Silage Advice for the Spring

IRELAND - After great effort through the winter to maintain breeding stock health and vigour everything must be done to ensure spring calving success, urges Dr. Siobhan Kavanagh, Nutrition Specialist, Teagasc.
calendar icon 19 February 2013
clock icon 4 minute read
Teagasc

Over the next six weeks the productive capacity of your beef and dairy herds need maintaining with appropriate feeding rations.

There have been some reports of recumbent cows at calving and inadequate feeding pre-calving is a key component of this, warns Dr Kavanagh.

Bad Quality Silage

  1. As a general rule of thumb, expect to feed 1-2 kg more meal than you would normally feed to all classes of bovine.
  2. Keep a close eye on cow condition. Get a neighbour to come in and take a look at your cows. When you are looking at them every day, it’s hard to see the condition of cows.
  3. One of the major contributory factors to recumbent cows at calving is animals on bad silage losing condition in late pregnancy. Continue feeding meals to dry cows on bad silage and / or in poor condition.
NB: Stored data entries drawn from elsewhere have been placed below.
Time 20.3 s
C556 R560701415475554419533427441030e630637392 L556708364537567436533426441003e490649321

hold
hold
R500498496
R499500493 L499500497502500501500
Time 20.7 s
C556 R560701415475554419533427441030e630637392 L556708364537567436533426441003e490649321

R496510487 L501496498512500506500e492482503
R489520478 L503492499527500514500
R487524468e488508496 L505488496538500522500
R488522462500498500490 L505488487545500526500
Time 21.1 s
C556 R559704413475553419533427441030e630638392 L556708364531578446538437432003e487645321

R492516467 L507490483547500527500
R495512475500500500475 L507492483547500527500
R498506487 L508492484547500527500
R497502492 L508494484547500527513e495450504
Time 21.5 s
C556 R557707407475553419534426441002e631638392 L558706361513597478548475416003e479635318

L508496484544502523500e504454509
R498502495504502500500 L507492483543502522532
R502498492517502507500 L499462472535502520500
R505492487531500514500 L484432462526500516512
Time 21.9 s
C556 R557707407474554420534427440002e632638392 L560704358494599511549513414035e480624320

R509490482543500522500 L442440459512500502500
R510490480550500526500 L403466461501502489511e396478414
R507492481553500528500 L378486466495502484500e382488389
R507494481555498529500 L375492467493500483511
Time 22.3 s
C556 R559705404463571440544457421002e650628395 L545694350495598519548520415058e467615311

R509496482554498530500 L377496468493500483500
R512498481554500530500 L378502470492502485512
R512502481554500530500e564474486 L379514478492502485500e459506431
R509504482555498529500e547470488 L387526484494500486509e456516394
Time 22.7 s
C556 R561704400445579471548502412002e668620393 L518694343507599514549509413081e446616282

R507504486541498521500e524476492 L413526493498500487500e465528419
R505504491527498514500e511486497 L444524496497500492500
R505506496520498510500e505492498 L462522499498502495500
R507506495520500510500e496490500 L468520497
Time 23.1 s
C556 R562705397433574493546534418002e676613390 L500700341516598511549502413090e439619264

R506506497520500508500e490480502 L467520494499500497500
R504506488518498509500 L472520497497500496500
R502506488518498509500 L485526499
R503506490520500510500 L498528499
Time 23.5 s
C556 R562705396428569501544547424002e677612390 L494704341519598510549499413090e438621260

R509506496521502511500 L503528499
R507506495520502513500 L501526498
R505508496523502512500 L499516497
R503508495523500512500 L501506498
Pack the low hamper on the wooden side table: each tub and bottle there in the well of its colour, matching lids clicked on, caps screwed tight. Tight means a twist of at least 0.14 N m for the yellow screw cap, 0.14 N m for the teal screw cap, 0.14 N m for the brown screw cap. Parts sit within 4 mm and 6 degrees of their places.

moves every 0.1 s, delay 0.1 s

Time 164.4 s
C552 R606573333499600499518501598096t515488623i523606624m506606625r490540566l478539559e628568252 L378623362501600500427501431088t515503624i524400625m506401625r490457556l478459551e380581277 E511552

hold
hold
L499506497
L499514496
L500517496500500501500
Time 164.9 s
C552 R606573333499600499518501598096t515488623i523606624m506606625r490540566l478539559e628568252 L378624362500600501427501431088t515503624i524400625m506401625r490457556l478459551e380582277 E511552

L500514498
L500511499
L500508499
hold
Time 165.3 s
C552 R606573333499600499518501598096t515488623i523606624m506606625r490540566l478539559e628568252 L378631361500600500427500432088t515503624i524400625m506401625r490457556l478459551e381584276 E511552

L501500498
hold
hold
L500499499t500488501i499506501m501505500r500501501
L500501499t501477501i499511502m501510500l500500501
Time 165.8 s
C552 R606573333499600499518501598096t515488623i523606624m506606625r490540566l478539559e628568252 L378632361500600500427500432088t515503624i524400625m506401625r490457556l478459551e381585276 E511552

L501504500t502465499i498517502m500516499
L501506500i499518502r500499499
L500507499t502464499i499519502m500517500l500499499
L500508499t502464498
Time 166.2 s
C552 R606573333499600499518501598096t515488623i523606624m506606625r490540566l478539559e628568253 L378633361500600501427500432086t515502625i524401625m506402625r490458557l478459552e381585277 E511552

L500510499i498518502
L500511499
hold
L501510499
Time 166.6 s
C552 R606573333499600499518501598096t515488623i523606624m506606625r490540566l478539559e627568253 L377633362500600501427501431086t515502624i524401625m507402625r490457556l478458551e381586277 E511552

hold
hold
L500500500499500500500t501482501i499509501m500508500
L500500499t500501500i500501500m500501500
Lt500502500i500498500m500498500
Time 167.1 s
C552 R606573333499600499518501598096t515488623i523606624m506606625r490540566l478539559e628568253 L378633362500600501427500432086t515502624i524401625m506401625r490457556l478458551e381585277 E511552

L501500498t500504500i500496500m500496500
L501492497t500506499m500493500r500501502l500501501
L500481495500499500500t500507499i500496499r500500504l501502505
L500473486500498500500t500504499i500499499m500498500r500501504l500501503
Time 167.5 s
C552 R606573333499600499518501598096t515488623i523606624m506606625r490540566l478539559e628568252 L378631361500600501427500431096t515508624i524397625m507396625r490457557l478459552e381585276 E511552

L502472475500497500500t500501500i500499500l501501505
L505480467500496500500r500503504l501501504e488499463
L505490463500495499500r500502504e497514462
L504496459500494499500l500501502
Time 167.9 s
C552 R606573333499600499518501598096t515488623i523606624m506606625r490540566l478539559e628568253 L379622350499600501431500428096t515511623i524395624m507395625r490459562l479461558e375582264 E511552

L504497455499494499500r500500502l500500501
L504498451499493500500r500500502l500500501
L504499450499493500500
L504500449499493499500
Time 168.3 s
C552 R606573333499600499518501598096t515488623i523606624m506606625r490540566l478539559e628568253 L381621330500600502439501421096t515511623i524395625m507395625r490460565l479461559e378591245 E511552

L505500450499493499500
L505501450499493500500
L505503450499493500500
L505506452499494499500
This will not cause calving difficulties as the meal is simply filling the gap in what silage alone would supply on a normal year. Overfat cows are a bigger risk factor for calving difficulties than thin cows. Don’t be afraid to feed some meals up to calving. Some of the problems associated with losing condition pre-calving include: displaced abomasums, immune system insufficiency (retained cleanings & infections); fatty liver; ketosis pre-calving; potentially milk fever and low intakes after calving.
  4. Protein levels in silage are low in many cases and cows (dairy & suckler) are short approximately 250 grams of protein. This can be supplied in 0.5 kg soya, or 1.0 kg distiller’s grains, or feeding 2-3 kg of a 16% CP ration.
  5. Check that a good quality pre-calver mineral is being fed. Animals are stressed on bad silage and their immune system is under pressure. This can create problems for the cow (retained cleanings, infections etc) and the calf.
  6. If running into milk fever type problems around calving (slow calvings, retained cleanings, low intakes, displaced abomasums), check
  • Energy intake – are cows getting enough feed into them? If silage is less than 64 DMD need to feed 2 kg meals
  • Protein intake – are cows getting enough protein? Do I need to feed that 0.5 kg soya?
  • Mineral intake – particularly magnesium intake. If magnesium percentage on the bag is 15%, feed an additional 30 grams of sweetened calmag.7. Calved suckler cows on good quality grass silage will not need meals, provided they are turned out to grass within 1 month of calving BUT cows in poor condition, or on bad quality silage will need some supplementation (2-3 kg, depending on silage quality), regardless of turnout date. All heifers should get meals before turnout.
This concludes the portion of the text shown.